HomeReady mortgages provide the greatest benefit to people who plan to share the costs of the loan with other family members. Most mortgage lenders base their approval process solely on the borrower's personal income. For HomeReady loans, Fannie Mae permits non-occupant co-borrowers to add their financial support to the process. This means that parents or relatives can help boost a borrower's chances of securing approval for a mortgage, even if they don't plan on living in the purchased property.

Even if you don't have any co-borrowers, the HomeReady loan will count the contribution of people living with you as compensating factors. While their incomes won't be added to yours in the approval process, they can help you secure approval in situations where your debt-to-income ratio is higher than normal. This includes not only immediate family members but also roommates and boarders who can prove that they've been with you for at least one year. If your new home has any detached living units like a basement apartment, you can also propose to find a tenant and add the estimated rent as part of your income in the application.

Peoria AZ HomeReady Home Loan Benefits:

  • Lowers down payment and credit score requirements
  • Allows you to accept larger gifts in down payment and closing
  • Reduces mortgage insurance and allows you to cancel at 80% LTV
  • Permits family or friends to co-sign on your home loan
  • Income from others in your house can help you get approved

While it is less difficult to get a HomeReady loan than a more traditional loan it is also important to understand all the requirements and responsibilities that come with buying a Peoria AZ  home. Here are some common concerns and questions for HomeReady Mortgages:

How does a HomeReady mortgage make it easier to qualify?
Why Should I Own Rather Than Rent?
Home Much Can I Borrow


How does HomeReady mortgage make it easier to qualify?
The most notable difference is that HomeReady uses flexible rules to determine applicants’ debt-to income ration. The HomeReady 

program’s requirements are more flexible in whose income may be included in your mortgage application– For instance, you may be able to rely on income:

from another adult living with you, like an adult child, who also contributes to the income in the household
Family and friends who might be helping you pay the mortgage, but don’t live with you
rental income from leasing a basement apartment to help pay the mortgage?

Why Should I Own Rather Than Rent?
Homeownership has many benefits. Some of them include having a home where you can do whatever you want with it — paint it, decorate it, you name it! Besides making it your home, there are other benefits related to your home purchase loan. You may, for example, be able to claim income tax deductions for interest payments under your mortgage.

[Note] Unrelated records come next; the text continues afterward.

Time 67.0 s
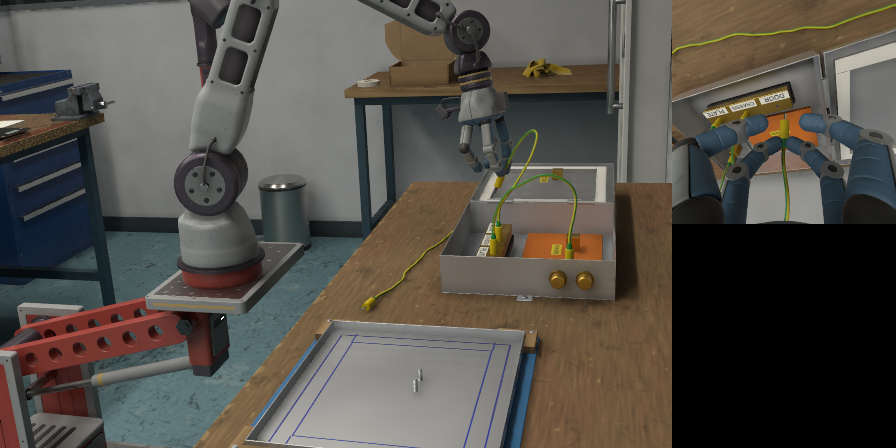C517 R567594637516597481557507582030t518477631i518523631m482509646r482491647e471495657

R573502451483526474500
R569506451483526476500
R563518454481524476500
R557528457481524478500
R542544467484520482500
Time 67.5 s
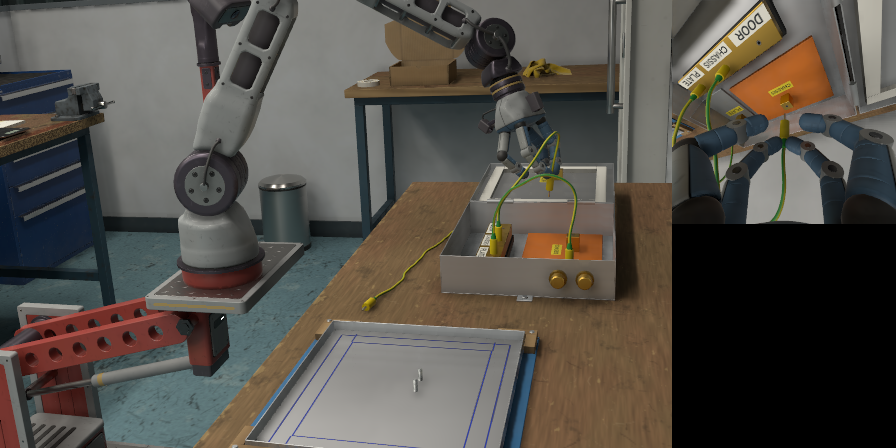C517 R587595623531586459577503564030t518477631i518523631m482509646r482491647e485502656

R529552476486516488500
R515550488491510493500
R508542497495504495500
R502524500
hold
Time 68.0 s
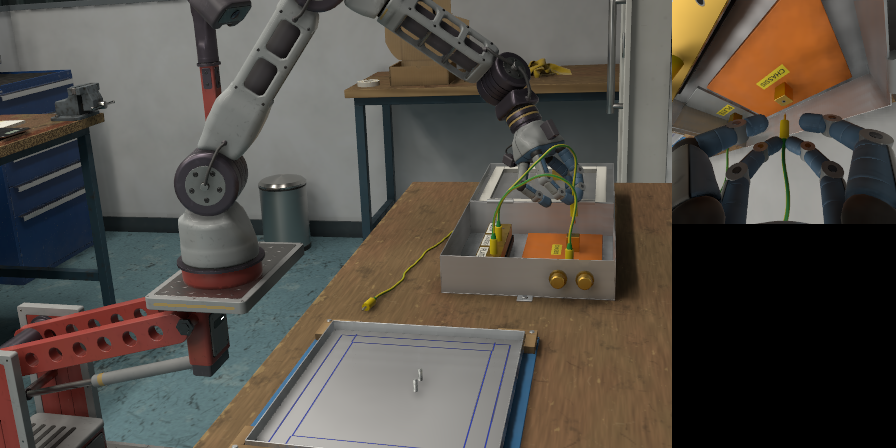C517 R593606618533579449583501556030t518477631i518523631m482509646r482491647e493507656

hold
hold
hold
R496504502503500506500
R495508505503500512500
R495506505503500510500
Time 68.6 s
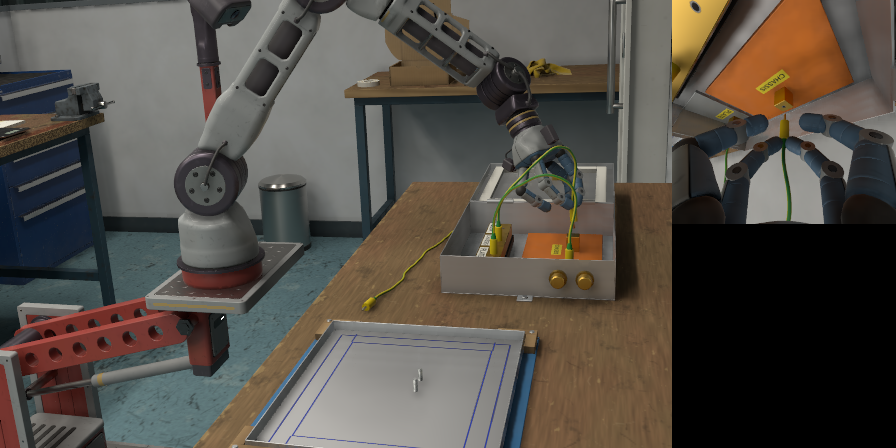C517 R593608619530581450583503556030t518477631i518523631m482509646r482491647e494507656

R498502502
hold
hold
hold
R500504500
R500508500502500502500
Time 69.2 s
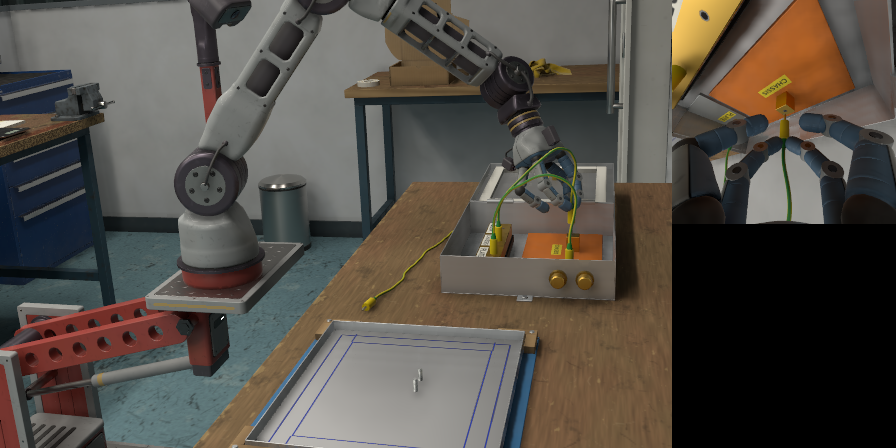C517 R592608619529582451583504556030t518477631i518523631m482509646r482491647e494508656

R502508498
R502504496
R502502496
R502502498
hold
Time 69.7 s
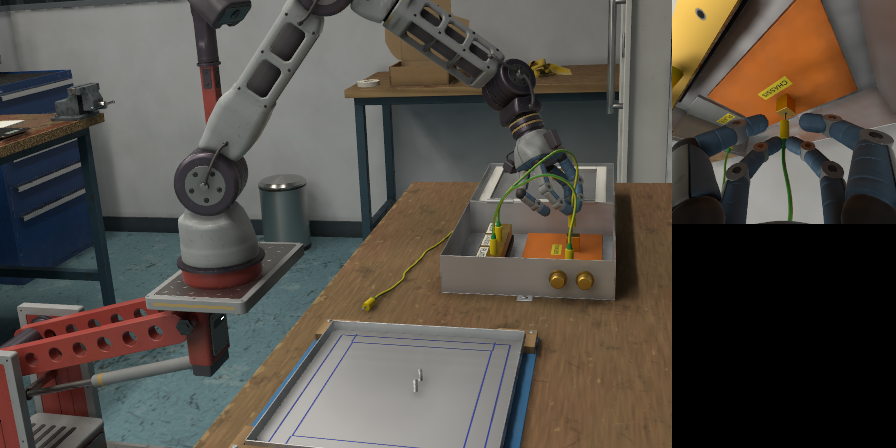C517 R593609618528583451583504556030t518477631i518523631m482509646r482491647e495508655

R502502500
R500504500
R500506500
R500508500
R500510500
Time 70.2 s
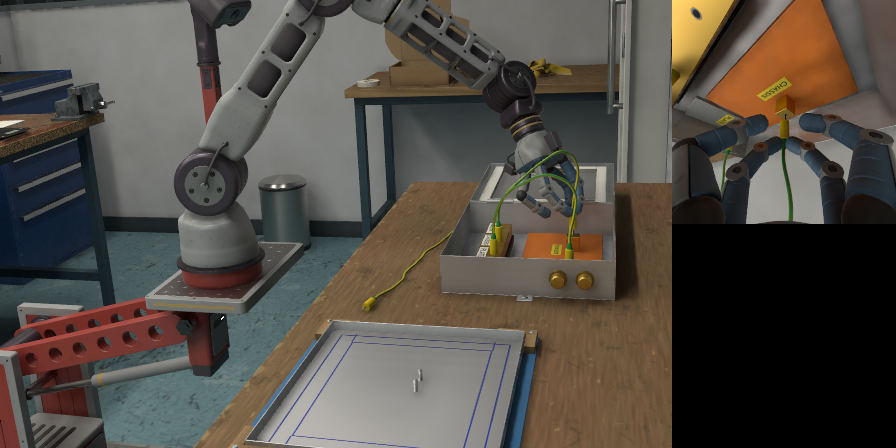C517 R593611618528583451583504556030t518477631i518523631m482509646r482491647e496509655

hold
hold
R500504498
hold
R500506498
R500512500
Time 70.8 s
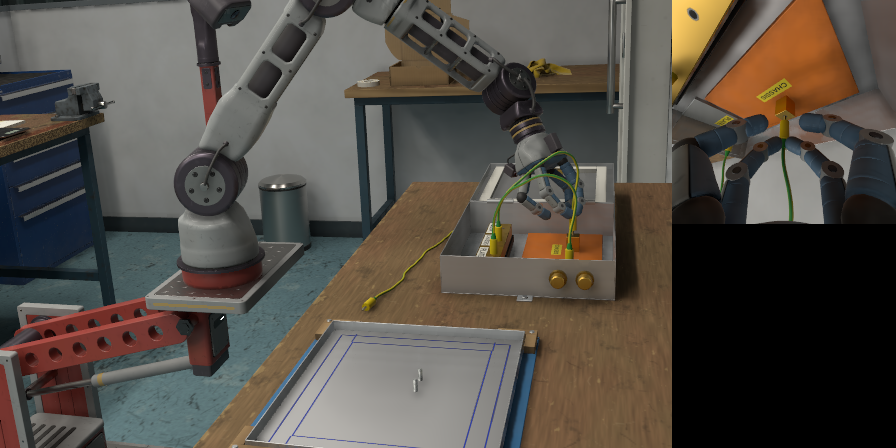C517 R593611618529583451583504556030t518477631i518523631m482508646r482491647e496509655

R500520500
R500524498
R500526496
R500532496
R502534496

Plus, by making regular monthly payment under an amortizing loan, you will build up your own equity, and not your landlords.

How Much Can I Borrow
Most loan programs require that your total debt be less than 45% of your gross monthly income. That percentage includes the new mortgage payments, any car loans, student loans, credit card, and any other debt you have occurred. It does not include expenses like cable bills, utilities, gym memberships and such. However, HomeReady does have flexible debt to income guidelines. If you have a history of paying your bills on time, then you may qualify for higher debt to income ratios up to 50% of your income.

You also need to think personally how much debt you can live with. Take time to determine how much debt you prefer to manage and if it is an amount you can one day pay off.